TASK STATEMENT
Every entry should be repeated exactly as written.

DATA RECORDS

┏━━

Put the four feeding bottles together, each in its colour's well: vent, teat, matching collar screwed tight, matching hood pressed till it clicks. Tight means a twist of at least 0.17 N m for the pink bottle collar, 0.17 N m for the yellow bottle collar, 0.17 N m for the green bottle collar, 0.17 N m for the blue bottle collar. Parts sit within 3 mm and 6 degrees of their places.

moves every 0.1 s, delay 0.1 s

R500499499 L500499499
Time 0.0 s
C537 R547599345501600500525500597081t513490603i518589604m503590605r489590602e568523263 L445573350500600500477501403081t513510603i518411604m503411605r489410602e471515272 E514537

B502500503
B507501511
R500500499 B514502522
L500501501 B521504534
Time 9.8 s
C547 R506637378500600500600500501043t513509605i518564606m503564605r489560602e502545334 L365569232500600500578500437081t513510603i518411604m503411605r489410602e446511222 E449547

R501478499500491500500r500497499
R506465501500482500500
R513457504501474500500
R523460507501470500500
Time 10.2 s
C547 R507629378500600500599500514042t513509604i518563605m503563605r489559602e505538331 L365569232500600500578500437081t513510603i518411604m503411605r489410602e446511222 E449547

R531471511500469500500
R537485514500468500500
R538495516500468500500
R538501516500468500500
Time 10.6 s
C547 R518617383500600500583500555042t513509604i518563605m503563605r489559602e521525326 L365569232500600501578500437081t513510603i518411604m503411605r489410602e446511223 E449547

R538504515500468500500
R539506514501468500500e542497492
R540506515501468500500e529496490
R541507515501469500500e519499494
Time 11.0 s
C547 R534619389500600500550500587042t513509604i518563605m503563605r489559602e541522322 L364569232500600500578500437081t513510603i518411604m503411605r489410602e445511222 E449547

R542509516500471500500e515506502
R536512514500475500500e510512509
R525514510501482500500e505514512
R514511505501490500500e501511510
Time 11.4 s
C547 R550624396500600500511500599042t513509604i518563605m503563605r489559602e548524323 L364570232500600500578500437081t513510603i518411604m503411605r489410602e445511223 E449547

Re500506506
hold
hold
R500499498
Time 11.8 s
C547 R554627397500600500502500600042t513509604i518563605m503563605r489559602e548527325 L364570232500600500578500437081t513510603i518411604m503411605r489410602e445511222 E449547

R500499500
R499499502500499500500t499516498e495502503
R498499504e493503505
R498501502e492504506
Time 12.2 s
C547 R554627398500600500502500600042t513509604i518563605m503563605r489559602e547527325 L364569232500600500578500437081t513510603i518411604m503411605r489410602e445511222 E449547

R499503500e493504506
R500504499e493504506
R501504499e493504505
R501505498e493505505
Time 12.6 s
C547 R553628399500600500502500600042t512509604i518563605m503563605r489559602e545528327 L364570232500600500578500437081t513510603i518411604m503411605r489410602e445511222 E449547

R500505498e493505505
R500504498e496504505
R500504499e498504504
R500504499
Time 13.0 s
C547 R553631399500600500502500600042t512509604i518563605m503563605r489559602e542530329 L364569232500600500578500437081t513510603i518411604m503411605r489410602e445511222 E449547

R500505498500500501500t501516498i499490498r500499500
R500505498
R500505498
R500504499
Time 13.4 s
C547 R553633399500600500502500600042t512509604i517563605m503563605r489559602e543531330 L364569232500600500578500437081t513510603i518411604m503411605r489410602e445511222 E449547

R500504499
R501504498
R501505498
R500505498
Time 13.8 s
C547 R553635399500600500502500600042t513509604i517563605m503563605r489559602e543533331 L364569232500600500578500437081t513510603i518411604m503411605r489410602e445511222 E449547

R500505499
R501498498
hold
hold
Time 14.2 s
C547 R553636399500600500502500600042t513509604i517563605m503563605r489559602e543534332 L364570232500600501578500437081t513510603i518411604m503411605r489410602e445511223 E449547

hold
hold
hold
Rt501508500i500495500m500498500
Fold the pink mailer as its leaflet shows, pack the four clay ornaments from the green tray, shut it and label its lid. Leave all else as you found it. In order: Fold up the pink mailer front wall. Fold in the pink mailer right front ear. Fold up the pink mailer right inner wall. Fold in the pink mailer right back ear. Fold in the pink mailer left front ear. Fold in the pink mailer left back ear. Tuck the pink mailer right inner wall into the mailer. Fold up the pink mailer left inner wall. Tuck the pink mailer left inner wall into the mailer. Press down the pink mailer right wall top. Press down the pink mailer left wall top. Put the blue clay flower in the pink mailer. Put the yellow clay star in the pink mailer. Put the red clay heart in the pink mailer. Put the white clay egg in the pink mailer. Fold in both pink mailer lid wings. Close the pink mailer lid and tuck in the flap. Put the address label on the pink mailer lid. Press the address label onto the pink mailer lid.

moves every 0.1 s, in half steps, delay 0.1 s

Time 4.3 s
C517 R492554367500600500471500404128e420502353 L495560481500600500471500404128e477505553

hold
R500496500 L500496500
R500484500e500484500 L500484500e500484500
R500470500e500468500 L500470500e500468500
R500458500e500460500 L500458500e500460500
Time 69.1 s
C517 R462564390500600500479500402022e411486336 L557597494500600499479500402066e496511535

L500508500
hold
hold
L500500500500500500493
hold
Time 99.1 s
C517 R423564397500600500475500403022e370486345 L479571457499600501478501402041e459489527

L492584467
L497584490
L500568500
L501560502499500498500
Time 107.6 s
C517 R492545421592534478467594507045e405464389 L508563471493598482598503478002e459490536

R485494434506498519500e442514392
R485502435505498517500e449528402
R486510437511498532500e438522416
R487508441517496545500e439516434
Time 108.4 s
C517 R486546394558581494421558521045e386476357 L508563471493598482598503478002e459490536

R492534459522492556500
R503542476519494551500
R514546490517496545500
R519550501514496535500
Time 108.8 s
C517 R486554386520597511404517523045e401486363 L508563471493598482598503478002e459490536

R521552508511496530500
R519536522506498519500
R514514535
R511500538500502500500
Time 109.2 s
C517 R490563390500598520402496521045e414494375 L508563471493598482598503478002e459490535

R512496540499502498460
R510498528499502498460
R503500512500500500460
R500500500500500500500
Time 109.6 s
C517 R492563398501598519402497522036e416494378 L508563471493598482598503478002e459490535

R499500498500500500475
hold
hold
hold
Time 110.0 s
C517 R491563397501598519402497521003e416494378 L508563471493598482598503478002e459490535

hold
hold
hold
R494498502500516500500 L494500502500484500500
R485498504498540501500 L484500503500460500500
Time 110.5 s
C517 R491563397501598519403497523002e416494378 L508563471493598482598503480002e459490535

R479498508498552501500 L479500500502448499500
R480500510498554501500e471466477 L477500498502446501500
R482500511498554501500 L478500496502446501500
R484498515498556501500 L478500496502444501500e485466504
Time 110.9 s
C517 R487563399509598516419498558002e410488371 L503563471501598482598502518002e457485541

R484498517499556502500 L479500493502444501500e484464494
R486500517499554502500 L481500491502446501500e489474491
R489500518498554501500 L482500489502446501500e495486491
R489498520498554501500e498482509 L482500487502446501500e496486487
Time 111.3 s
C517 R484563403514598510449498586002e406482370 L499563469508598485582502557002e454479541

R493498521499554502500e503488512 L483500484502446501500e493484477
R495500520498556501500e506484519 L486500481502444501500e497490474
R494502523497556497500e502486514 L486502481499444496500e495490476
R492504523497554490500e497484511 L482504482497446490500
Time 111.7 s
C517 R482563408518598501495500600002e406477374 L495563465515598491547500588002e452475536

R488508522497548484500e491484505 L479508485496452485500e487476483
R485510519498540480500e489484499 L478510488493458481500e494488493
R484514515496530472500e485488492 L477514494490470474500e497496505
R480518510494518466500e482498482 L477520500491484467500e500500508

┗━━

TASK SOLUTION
Put the four feeding bottles together, each in its colour's well: vent, teat, matching collar screwed tight, matching hood pressed till it clicks. Tight means a twist of at least 0.17 N m for the pink bottle collar, 0.17 N m for the yellow bottle collar, 0.17 N m for the green bottle collar, 0.17 N m for the blue bottle collar. Parts sit within 3 mm and 6 degrees of their places.

moves every 0.1 s, delay 0.1 s

R500499499 L500499499
Time 0.0 s
C537 R547599345501600500525500597081t513490603i518589604m503590605r489590602e568523263 L445573350500600500477501403081t513510603i518411604m503411605r489410602e471515272 E514537

B502500503
B507501511
R500500499 B514502522
L500501501 B521504534
Time 9.8 s
C547 R506637378500600500600500501043t513509605i518564606m503564605r489560602e502545334 L365569232500600500578500437081t513510603i518411604m503411605r489410602e446511222 E449547

R501478499500491500500r500497499
R506465501500482500500
R513457504501474500500
R523460507501470500500
Time 10.2 s
C547 R507629378500600500599500514042t513509604i518563605m503563605r489559602e505538331 L365569232500600500578500437081t513510603i518411604m503411605r489410602e446511222 E449547

R531471511500469500500
R537485514500468500500
R538495516500468500500
R538501516500468500500
Time 10.6 s
C547 R518617383500600500583500555042t513509604i518563605m503563605r489559602e521525326 L365569232500600501578500437081t513510603i518411604m503411605r489410602e446511223 E449547

R538504515500468500500
R539506514501468500500e542497492
R540506515501468500500e529496490
R541507515501469500500e519499494
Time 11.0 s
C547 R534619389500600500550500587042t513509604i518563605m503563605r489559602e541522322 L364569232500600500578500437081t513510603i518411604m503411605r489410602e445511222 E449547

R542509516500471500500e515506502
R536512514500475500500e510512509
R525514510501482500500e505514512
R514511505501490500500e501511510
Time 11.4 s
C547 R550624396500600500511500599042t513509604i518563605m503563605r489559602e548524323 L364570232500600500578500437081t513510603i518411604m503411605r489410602e445511223 E449547

Re500506506
hold
hold
R500499498
Time 11.8 s
C547 R554627397500600500502500600042t513509604i518563605m503563605r489559602e548527325 L364570232500600500578500437081t513510603i518411604m503411605r489410602e445511222 E449547

R500499500
R499499502500499500500t499516498e495502503
R498499504e493503505
R498501502e492504506
Time 12.2 s
C547 R554627398500600500502500600042t513509604i518563605m503563605r489559602e547527325 L364569232500600500578500437081t513510603i518411604m503411605r489410602e445511222 E449547

R499503500e493504506
R500504499e493504506
R501504499e493504505
R501505498e493505505
Time 12.6 s
C547 R553628399500600500502500600042t512509604i518563605m503563605r489559602e545528327 L364570232500600500578500437081t513510603i518411604m503411605r489410602e445511222 E449547

R500505498e493505505
R500504498e496504505
R500504499e498504504
R500504499
Time 13.0 s
C547 R553631399500600500502500600042t512509604i518563605m503563605r489559602e542530329 L364569232500600500578500437081t513510603i518411604m503411605r489410602e445511222 E449547

R500505498500500501500t501516498i499490498r500499500
R500505498
R500505498
R500504499
Time 13.4 s
C547 R553633399500600500502500600042t512509604i517563605m503563605r489559602e543531330 L364569232500600500578500437081t513510603i518411604m503411605r489410602e445511222 E449547

R500504499
R501504498
R501505498
R500505498
Time 13.8 s
C547 R553635399500600500502500600042t513509604i517563605m503563605r489559602e543533331 L364569232500600500578500437081t513510603i518411604m503411605r489410602e445511222 E449547

R500505499
R501498498
hold
hold
Time 14.2 s
C547 R553636399500600500502500600042t513509604i517563605m503563605r489559602e543534332 L364570232500600501578500437081t513510603i518411604m503411605r489410602e445511223 E449547

hold
hold
hold
Rt501508500i500495500m500498500
Fold the pink mailer as its leaflet shows, pack the four clay ornaments from the green tray, shut it and label its lid. Leave all else as you found it. In order: Fold up the pink mailer front wall. Fold in the pink mailer right front ear. Fold up the pink mailer right inner wall. Fold in the pink mailer right back ear. Fold in the pink mailer left front ear. Fold in the pink mailer left back ear. Tuck the pink mailer right inner wall into the mailer. Fold up the pink mailer left inner wall. Tuck the pink mailer left inner wall into the mailer. Press down the pink mailer right wall top. Press down the pink mailer left wall top. Put the blue clay flower in the pink mailer. Put the yellow clay star in the pink mailer. Put the red clay heart in the pink mailer. Put the white clay egg in the pink mailer. Fold in both pink mailer lid wings. Close the pink mailer lid and tuck in the flap. Put the address label on the pink mailer lid. Press the address label onto the pink mailer lid.

moves every 0.1 s, in half steps, delay 0.1 s

Time 4.3 s
C517 R492554367500600500471500404128e420502353 L495560481500600500471500404128e477505553

hold
R500496500 L500496500
R500484500e500484500 L500484500e500484500
R500470500e500468500 L500470500e500468500
R500458500e500460500 L500458500e500460500
Time 69.1 s
C517 R462564390500600500479500402022e411486336 L557597494500600499479500402066e496511535

L500508500
hold
hold
L500500500500500500493
hold
Time 99.1 s
C517 R423564397500600500475500403022e370486345 L479571457499600501478501402041e459489527

L492584467
L497584490
L500568500
L501560502499500498500
Time 107.6 s
C517 R492545421592534478467594507045e405464389 L508563471493598482598503478002e459490536

R485494434506498519500e442514392
R485502435505498517500e449528402
R486510437511498532500e438522416
R487508441517496545500e439516434
Time 108.4 s
C517 R486546394558581494421558521045e386476357 L508563471493598482598503478002e459490536

R492534459522492556500
R503542476519494551500
R514546490517496545500
R519550501514496535500
Time 108.8 s
C517 R486554386520597511404517523045e401486363 L508563471493598482598503478002e459490536

R521552508511496530500
R519536522506498519500
R514514535
R511500538500502500500
Time 109.2 s
C517 R490563390500598520402496521045e414494375 L508563471493598482598503478002e459490535

R512496540499502498460
R510498528499502498460
R503500512500500500460
R500500500500500500500
Time 109.6 s
C517 R492563398501598519402497522036e416494378 L508563471493598482598503478002e459490535

R499500498500500500475
hold
hold
hold
Time 110.0 s
C517 R491563397501598519402497521003e416494378 L508563471493598482598503478002e459490535

hold
hold
hold
R494498502500516500500 L494500502500484500500
R485498504498540501500 L484500503500460500500
Time 110.5 s
C517 R491563397501598519403497523002e416494378 L508563471493598482598503480002e459490535

R479498508498552501500 L479500500502448499500
R480500510498554501500e471466477 L477500498502446501500
R482500511498554501500 L478500496502446501500
R484498515498556501500 L478500496502444501500e485466504
Time 110.9 s
C517 R487563399509598516419498558002e410488371 L503563471501598482598502518002e457485541

R484498517499556502500 L479500493502444501500e484464494
R486500517499554502500 L481500491502446501500e489474491
R489500518498554501500 L482500489502446501500e495486491
R489498520498554501500e498482509 L482500487502446501500e496486487
Time 111.3 s
C517 R484563403514598510449498586002e406482370 L499563469508598485582502557002e454479541

R493498521499554502500e503488512 L483500484502446501500e493484477
R495500520498556501500e506484519 L486500481502444501500e497490474
R494502523497556497500e502486514 L486502481499444496500e495490476
R492504523497554490500e497484511 L482504482497446490500
Time 111.7 s
C517 R482563408518598501495500600002e406477374 L495563465515598491547500588002e452475536

R488508522497548484500e491484505 L479508485496452485500e487476483
R485510519498540480500e489484499 L478510488493458481500e494488493
R484514515496530472500e485488492 L477514494490470474500e497496505
R480518510494518466500e482498482 L477520500491484467500e500500508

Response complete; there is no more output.